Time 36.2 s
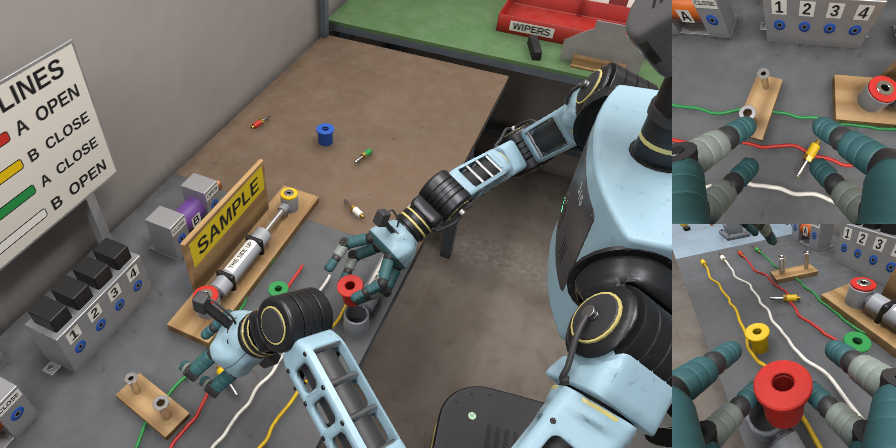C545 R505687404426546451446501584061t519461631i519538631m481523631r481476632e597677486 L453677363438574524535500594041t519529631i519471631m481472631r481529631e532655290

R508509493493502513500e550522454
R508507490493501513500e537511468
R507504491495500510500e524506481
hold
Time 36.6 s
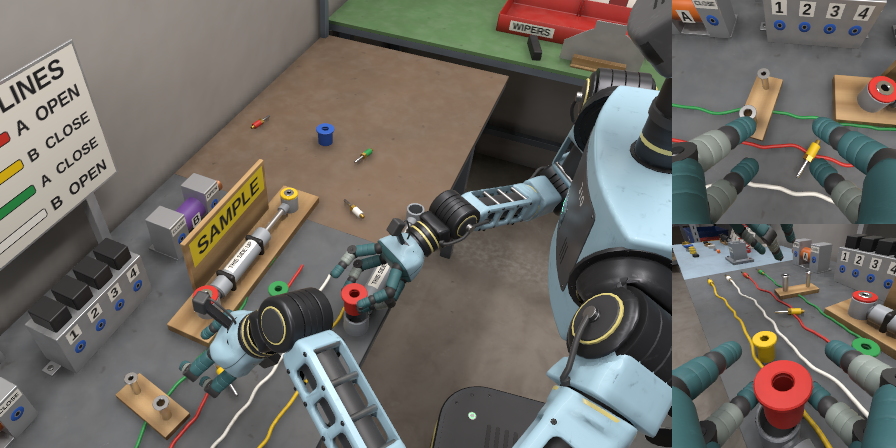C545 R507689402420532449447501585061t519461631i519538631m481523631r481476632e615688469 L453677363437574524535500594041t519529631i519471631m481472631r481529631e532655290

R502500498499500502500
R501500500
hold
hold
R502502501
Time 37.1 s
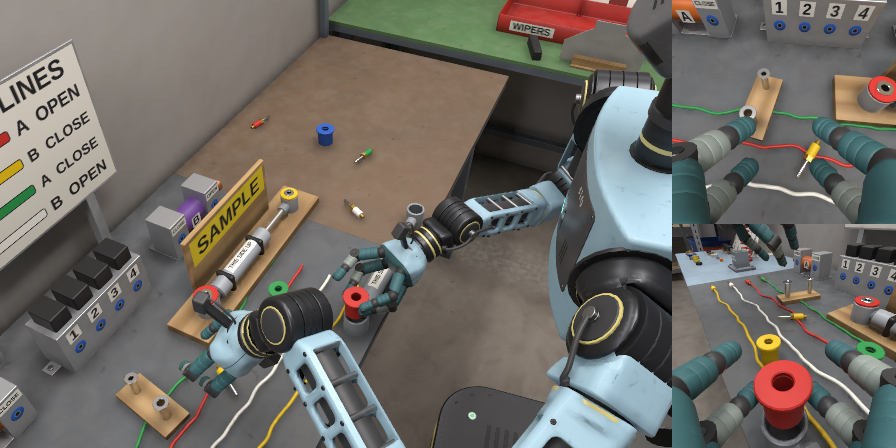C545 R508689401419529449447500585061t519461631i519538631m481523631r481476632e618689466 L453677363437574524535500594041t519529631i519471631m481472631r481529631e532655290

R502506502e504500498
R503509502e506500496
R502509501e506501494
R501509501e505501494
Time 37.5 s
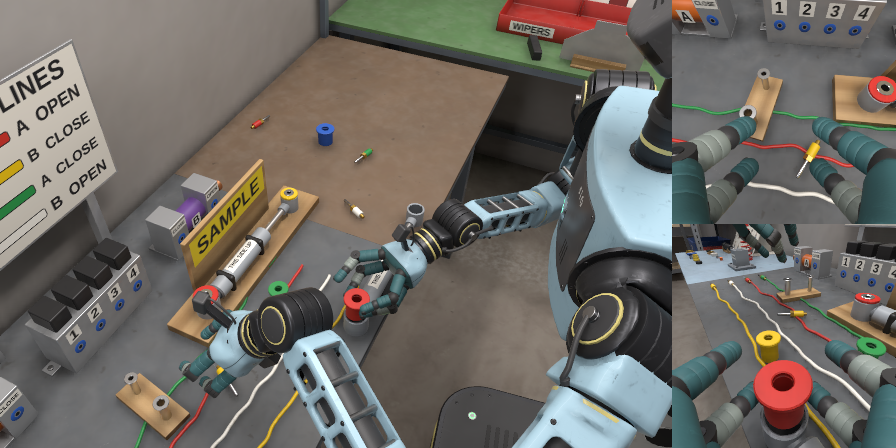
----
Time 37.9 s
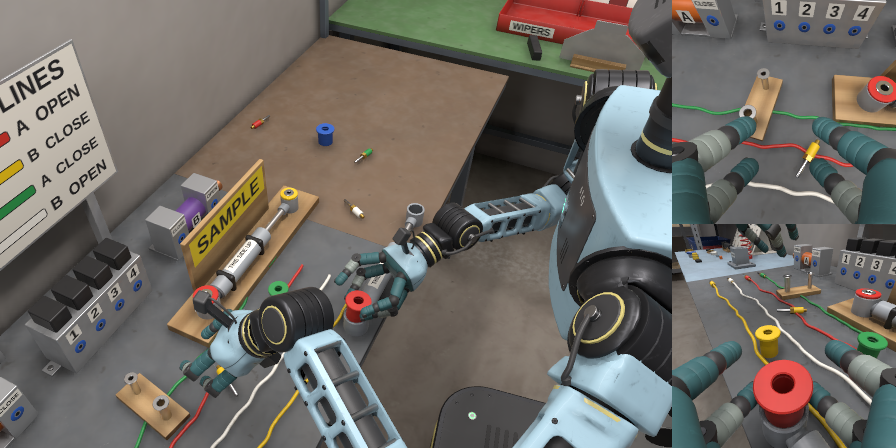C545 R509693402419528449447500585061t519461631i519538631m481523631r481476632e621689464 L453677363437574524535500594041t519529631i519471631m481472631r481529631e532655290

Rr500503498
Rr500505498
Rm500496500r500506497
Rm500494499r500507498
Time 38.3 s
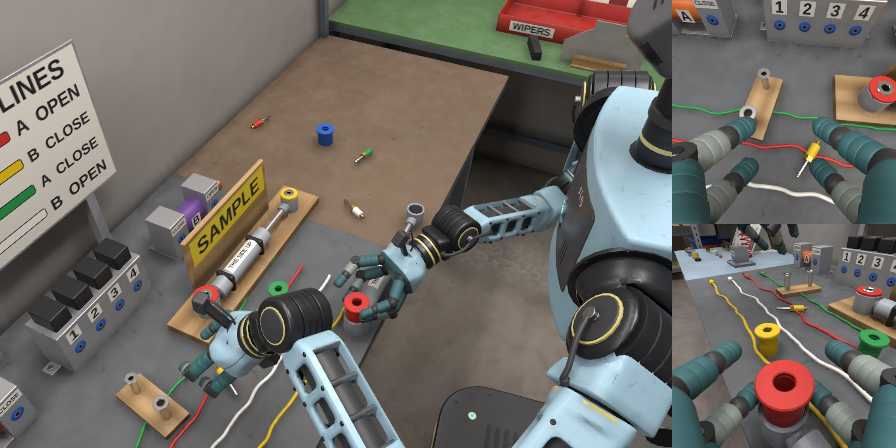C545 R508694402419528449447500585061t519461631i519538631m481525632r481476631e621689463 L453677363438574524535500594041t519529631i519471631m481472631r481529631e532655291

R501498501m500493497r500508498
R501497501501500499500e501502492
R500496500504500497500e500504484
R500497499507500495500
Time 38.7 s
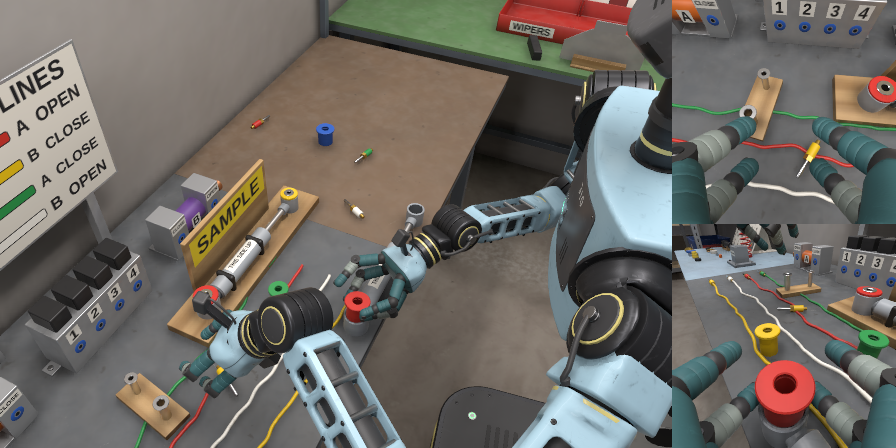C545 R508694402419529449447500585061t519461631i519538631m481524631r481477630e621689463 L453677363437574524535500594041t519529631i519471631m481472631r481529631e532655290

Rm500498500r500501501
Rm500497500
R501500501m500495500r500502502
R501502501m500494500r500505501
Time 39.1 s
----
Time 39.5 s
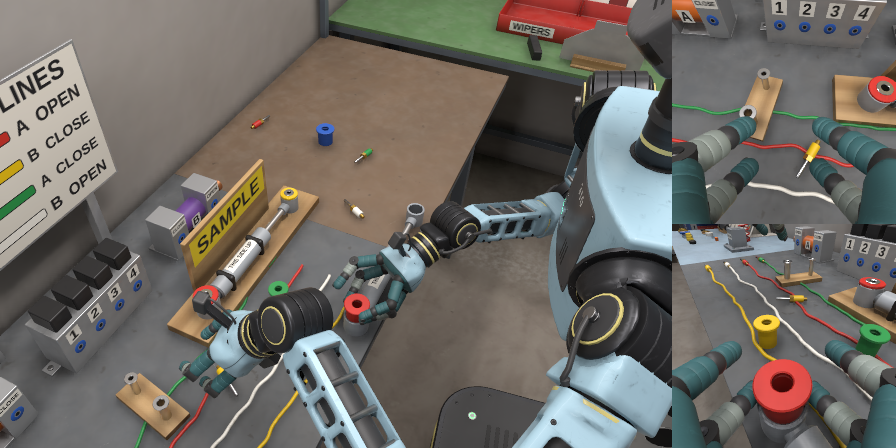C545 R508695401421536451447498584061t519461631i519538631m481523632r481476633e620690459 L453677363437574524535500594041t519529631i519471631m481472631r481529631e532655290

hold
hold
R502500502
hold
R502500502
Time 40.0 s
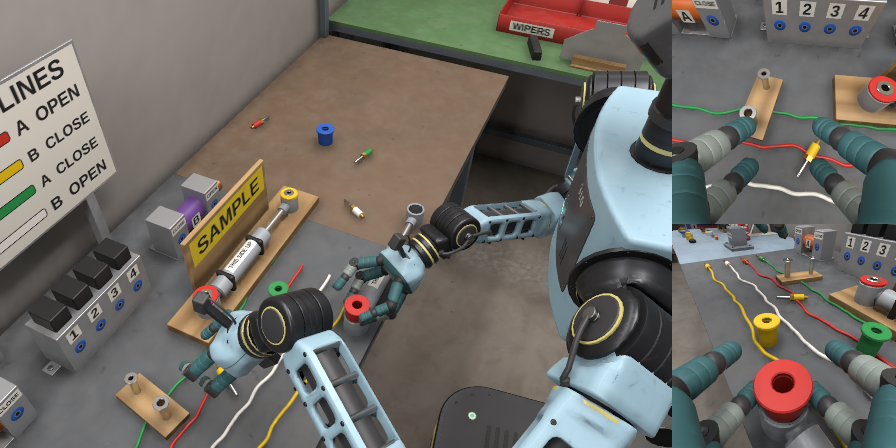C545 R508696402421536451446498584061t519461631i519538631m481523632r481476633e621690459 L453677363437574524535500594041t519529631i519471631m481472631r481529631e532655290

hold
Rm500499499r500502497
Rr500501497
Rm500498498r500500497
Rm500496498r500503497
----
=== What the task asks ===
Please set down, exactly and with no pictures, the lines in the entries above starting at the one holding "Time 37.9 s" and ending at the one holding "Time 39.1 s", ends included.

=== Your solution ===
Time 37.9 s
C545 R509693402419528449447500585061t519461631i519538631m481523631r481476632e621689464 L453677363437574524535500594041t519529631i519471631m481472631r481529631e532655290

Rr500503498
Rr500505498
Rm500496500r500506497
Rm500494499r500507498
Time 38.3 s
C545 R508694402419528449447500585061t519461631i519538631m481525632r481476631e621689463 L453677363438574524535500594041t519529631i519471631m481472631r481529631e532655291

R501498501m500493497r500508498
R501497501501500499500e501502492
R500496500504500497500e500504484
R500497499507500495500
Time 38.7 s
C545 R508694402419529449447500585061t519461631i519538631m481524631r481477630e621689463 L453677363437574524535500594041t519529631i519471631m481472631r481529631e532655290

Rm500498500r500501501
Rm500497500
R501500501m500495500r500502502
R501502501m500494500r500505501
Time 39.1 s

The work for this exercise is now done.